「『このポジジョンの報酬は$120,000から$160,000で競合よりも20%高い』、こんな採用広告を$128,000しかもらっていない社内の高業績者がみたら、たとえその金額が地域において高水準だとしても怒り出すだろう。報酬レンジ公開の義務化はすでにニューヨーク市で11月1日からはじまり、カリフォルニアでは来年1月1日から施行される。この法律の施行前は5社中1社も報酬レンジを公開していないため、法律施行に伴い疑問が噴出するだろう。市場の優秀な人材を惹きつけつつ、社内の怒りをかわないようにするバランスが問われる。そしてキャリアパスや育成機会を提供することも重要となる。なによりも公平性が大切だ。」
アメリカでの報酬レンジ公開が始まりました。仮に公開の義務化が進んだ場合、「お金」に対する関心がますます高まり、成長を望む人ほど転職・独立することで、価値を生み出す知見の流動化と個人化がますます進むのではないでしょうか。金融資本主義として設計されている社会ですからそうなっても不思議ではないでしょう。

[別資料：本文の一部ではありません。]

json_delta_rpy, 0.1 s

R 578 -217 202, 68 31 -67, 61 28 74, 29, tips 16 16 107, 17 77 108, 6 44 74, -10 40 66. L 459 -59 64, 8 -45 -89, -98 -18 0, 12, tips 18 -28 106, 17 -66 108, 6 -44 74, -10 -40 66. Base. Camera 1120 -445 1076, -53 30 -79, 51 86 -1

そうなれば日本では報酬レンジの公開が当面されないとしても、アメリカ・金融資本主義プレゼンツ、チキチキ報酬マシン猛レースに参加できる人材の日本企業からの流出は避けがたいでしょう。しかしそれは一部のヒトで多くは「やっぱり結局はヒトだよね」という昔ながらの日本的な価値観、今風にいえば人的資本主義の世界に留まり続けるのではないでしょうか。そうだとしたらアメリカ・金融資本主義に伍して戦える日本・人的資本主義の世界をここからどのように確立すればよいのか、ということを考えなければならないのでしょう。どうしたらよいのでしょうか。
切り口はたくさんあると思うのですが、わたしは人材育成の観点から、管理職と経営職を明確に分けて認識し、金融資本主義に伍して戦える人的資本主義を実現できる経営職を育てることにあるのではないかと思います。金融資本主義の熾烈極めるチキチキ報酬マシン猛レースに参加できている日本人は一般職や管理職が大半で、残念ながら経営職で参加できている日本人は極々限られています。岸田政権の新しい資本主義の号令のもと人への投資、労働移動、リスキリングなど一般職や管理職の戦力化にはスポットライトが強烈に当たるようになってきているので、ここでさらに徹底的に鍛え上げられた経営職が加われば、日本の未来の舞台はとても明るいものになるのではないかと!!!